Lexical Love: Rediscovering the Power of Lexical Search in RAG
John Berryman • Location: Theater 5 • Back to Haystack 2025
“Retrieval-Augmented Generation (RAG) is often built around semantic search, where documents are chunked, embedded as vectors, and retrieved based on their meaning. While this approach is powerful, it also comes with significant challenges—large indexes, clunky filtering mechanisms, and a lack of transparency in search results. Perhaps most critically, semantic search struggles with exact matches, making it difficult to retrieve specific IDs, phrases, or jargon words that weren’t present in the original model’s training data.
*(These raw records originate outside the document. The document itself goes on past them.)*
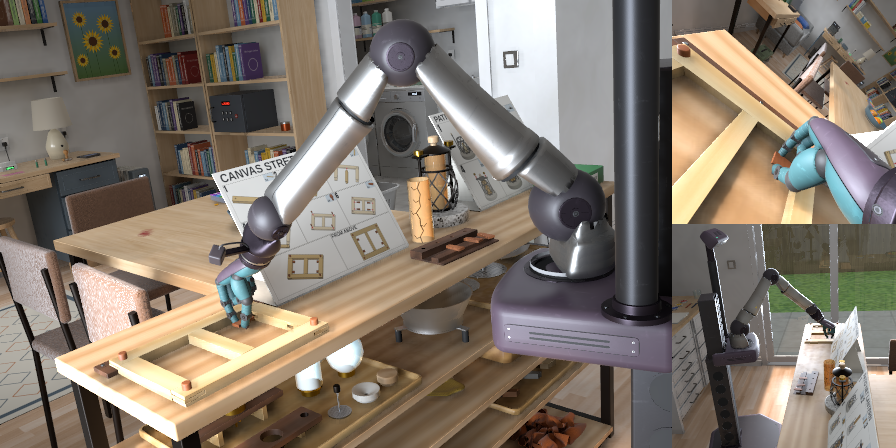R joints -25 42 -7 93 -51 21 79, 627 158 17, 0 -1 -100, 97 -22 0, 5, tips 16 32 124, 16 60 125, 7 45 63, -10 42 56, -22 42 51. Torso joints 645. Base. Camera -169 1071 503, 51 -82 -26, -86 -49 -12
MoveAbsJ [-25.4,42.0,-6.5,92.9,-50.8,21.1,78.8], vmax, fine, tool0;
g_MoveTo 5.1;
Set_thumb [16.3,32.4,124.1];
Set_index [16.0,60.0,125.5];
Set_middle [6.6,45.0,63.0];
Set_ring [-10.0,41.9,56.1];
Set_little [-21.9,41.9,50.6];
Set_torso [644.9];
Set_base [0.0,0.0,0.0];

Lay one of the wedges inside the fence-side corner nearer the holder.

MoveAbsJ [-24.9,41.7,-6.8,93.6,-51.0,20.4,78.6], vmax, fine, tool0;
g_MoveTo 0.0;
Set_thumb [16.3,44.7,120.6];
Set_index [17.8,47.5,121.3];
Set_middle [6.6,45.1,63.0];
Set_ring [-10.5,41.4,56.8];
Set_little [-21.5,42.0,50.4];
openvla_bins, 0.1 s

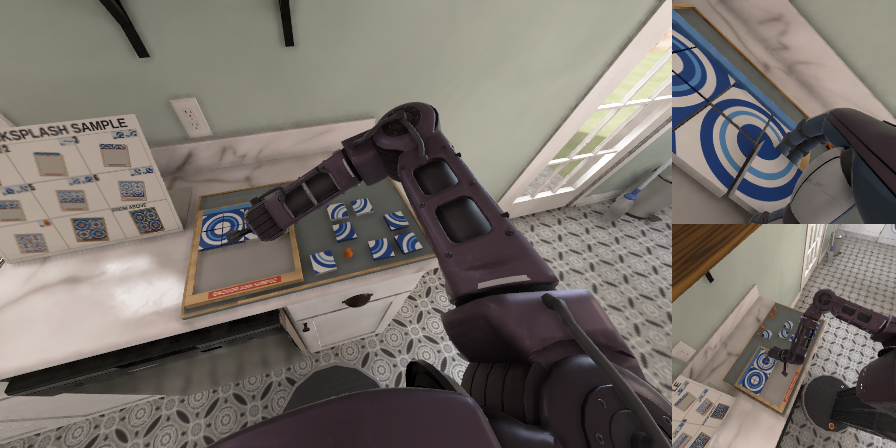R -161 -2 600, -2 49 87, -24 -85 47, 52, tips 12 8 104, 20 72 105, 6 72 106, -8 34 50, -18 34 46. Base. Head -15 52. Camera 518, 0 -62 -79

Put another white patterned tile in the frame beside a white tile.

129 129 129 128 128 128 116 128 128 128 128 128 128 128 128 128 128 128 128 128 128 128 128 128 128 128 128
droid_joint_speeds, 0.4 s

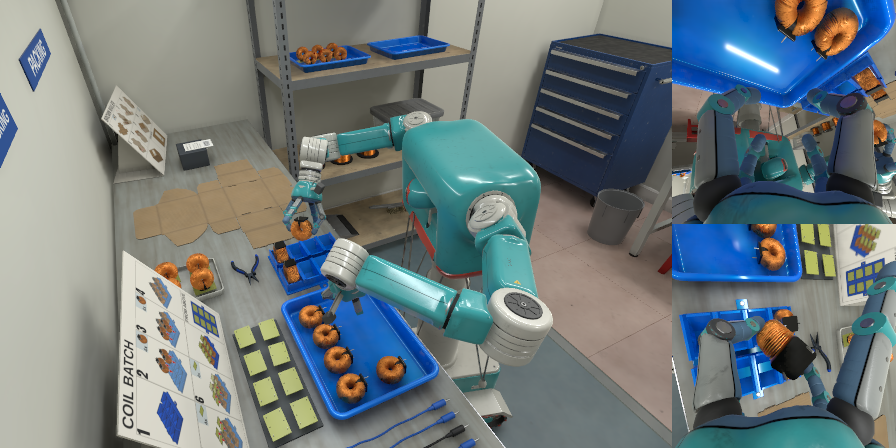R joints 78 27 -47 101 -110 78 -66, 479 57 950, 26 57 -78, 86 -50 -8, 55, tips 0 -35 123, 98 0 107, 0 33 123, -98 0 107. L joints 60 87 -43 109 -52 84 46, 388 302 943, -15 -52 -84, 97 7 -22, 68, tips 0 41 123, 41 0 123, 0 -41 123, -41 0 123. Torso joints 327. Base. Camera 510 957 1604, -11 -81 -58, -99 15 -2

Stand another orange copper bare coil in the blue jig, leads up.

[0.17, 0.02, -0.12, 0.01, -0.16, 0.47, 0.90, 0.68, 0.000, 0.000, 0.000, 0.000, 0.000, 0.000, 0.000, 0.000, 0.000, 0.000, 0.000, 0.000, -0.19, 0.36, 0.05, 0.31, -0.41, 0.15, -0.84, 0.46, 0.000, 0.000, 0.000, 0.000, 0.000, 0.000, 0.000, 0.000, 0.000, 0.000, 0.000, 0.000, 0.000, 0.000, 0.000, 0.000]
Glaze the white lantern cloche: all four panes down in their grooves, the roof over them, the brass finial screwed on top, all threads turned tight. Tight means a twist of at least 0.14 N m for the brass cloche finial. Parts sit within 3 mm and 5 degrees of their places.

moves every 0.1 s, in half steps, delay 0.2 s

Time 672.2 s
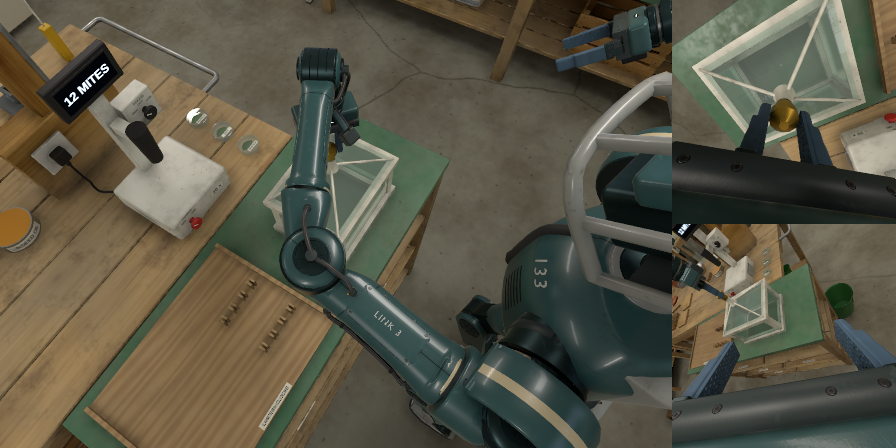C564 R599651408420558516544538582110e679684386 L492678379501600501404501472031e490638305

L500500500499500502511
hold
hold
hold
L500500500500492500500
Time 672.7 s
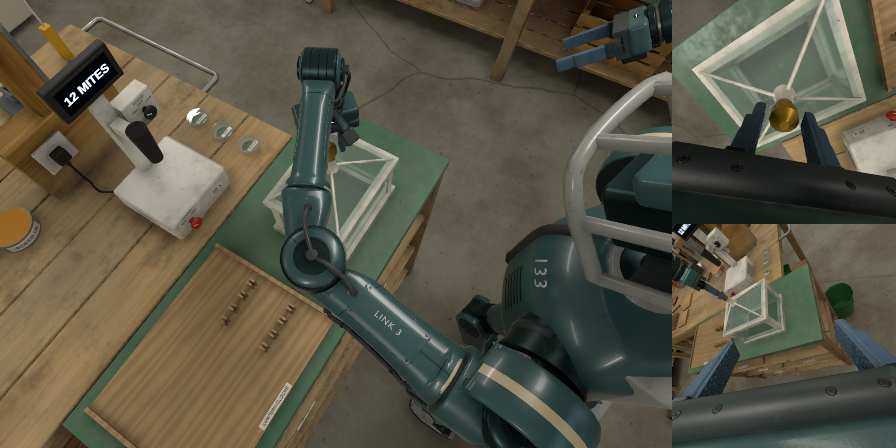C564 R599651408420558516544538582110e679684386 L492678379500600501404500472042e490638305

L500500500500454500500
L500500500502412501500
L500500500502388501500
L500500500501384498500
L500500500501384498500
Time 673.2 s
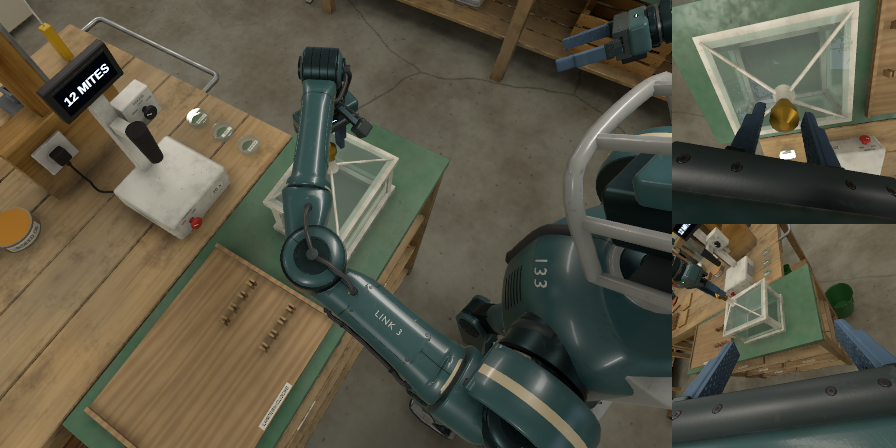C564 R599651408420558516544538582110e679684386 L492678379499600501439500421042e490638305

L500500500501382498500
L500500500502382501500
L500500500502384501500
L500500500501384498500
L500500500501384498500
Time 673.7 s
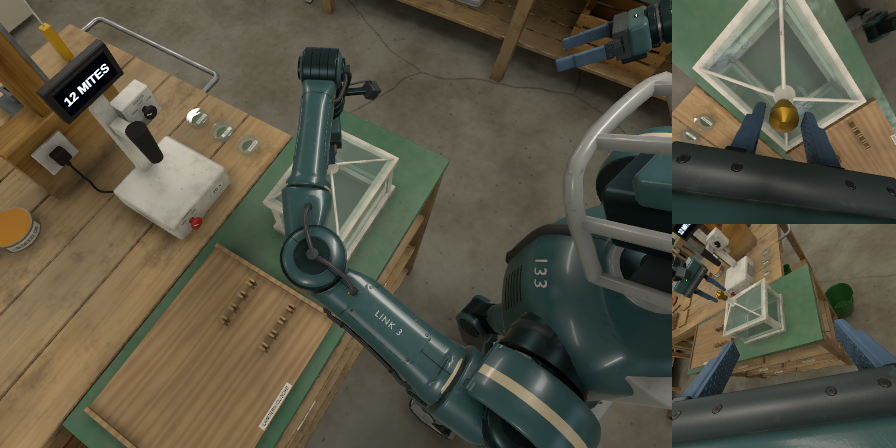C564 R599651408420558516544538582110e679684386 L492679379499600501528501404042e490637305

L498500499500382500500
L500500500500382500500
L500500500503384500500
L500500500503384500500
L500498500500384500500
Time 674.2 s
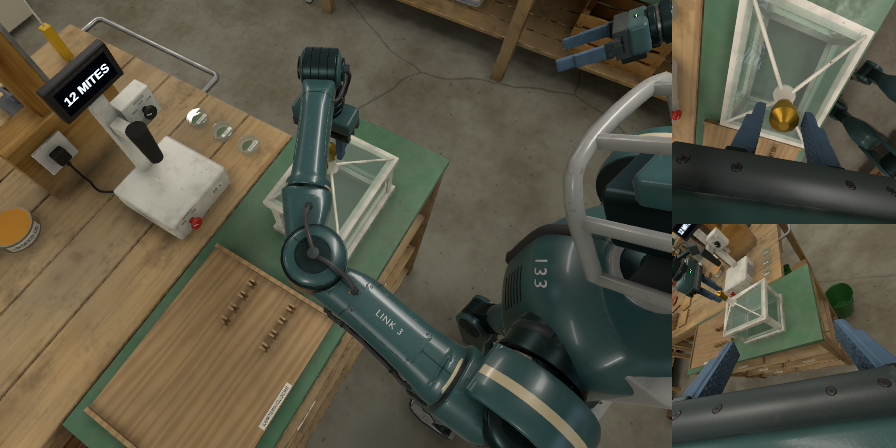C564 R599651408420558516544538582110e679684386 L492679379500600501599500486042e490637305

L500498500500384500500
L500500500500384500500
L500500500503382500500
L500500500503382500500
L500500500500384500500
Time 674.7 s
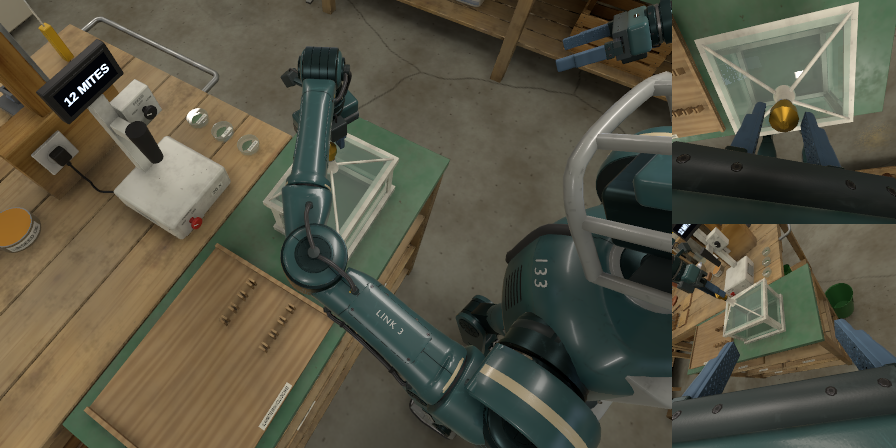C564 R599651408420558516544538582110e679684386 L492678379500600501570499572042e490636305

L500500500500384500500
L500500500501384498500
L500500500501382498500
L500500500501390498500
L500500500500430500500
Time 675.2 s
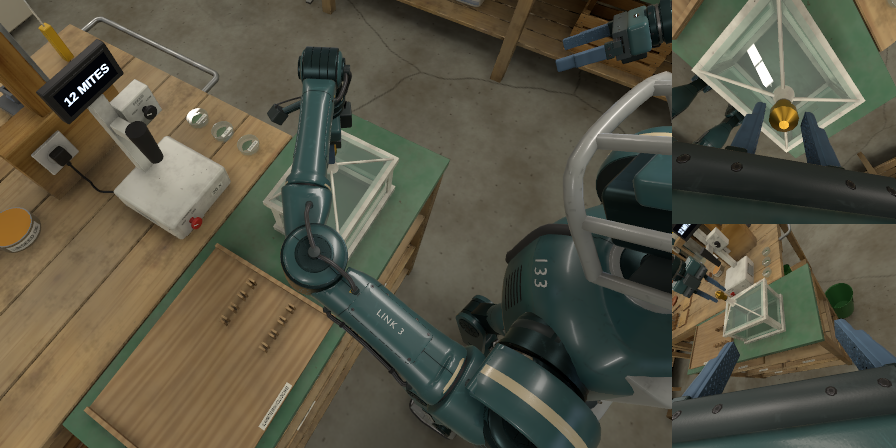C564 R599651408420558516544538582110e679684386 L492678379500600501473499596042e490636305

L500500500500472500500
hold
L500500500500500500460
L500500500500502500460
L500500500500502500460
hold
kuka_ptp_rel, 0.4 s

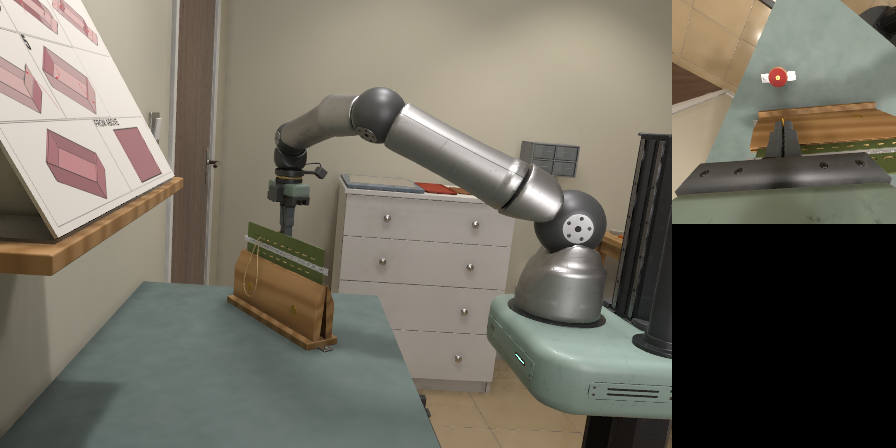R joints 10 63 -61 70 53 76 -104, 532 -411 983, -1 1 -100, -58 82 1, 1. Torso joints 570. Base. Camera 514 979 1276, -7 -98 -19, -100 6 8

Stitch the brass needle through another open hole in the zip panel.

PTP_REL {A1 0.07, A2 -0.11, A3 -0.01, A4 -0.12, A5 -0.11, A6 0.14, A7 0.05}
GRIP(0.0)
In this talk, we’ll explore the role of lexical search in RAG workflows, highlighting how it can solve many of these issues. We’ll start with an overview of how lexical search works, including indexing, analysis, and search techniques like Boolean queries, faceted search, and phrase matching. We’ll contrast it with semantic search, explaining when and why you might want to use lexical search instead of vector-based methods.
From there, we’ll walk through a practical implementation of lexical search in RAG. Using real-world examples, we’ll demonstrate how to index data, structure search queries to maximize relevance, and integrate lexical search into a RAG pipeline. We’ll also show how language models can interact with search results dynamically, refining queries and applying filters in response to user input.
Of course, lexical search isn’t a silver bullet. We’ll discuss its limitations. And then we’ll briefly introduce some of the hybrid approaches—ways to combine the strengths of both lexical and semantic search and possibly get the best of both worlds.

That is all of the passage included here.